SV40 T antigen abrogates p53-mediated transcriptional activity

D. Jiang, A. Srinivasan, G. Lozano, P. D. Robbins

Research output: Contribution to journalArticlepeer-review

94 Scopus citations

Abstract

Recent evidence suggests that the tumor-suppressor protein p53 functions as a transcriptional regulator to control cell proliferation. An interaction with p53 is required for SV40 T antigen to transform primary cells; however, the effect of T antigen binding on p53 function is not known. In order to determine if an interaction with T antigen results in loss of p53-mediated transcriptional activity, we have used vectors expressing either a p53-GAL4 fusion protein or a wild-type p53 protein in transient co-transfection assays with T-antigen expression vectors. We have demonstrated that coexpression of T antigen significantly reduces both p53-GAL4-mediated transcription from a GAL4-dependent CAT reporter and p53-mediated transcription from a consensus p53 binding site in vivo.
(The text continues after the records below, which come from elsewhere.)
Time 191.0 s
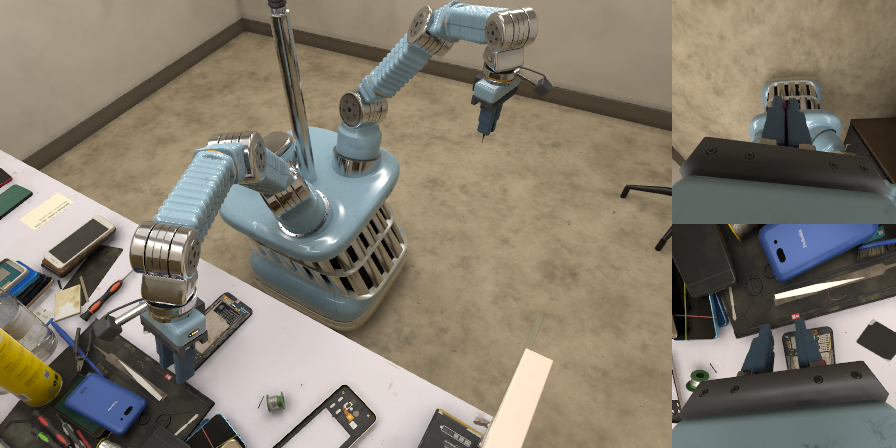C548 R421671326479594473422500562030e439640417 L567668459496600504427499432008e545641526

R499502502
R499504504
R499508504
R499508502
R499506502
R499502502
Moreover, T antigen was able to reduce binding of p53-GAL4 to its GAL4 binding sequence in gel shift experiments in vitro. These observed activities of T antigen were all dependent upon a functional p53-binding domain. In addition, coexpression of human papillomavirus type 18 E6 protein, able to bind to p53, was able to significantly reduce p53-mediated transcription. These results suggest that an interaction of certain viral oncoproteins with p53 results in loss of transcriptional activity of p53, a function that is important for maintaining normal cell growth.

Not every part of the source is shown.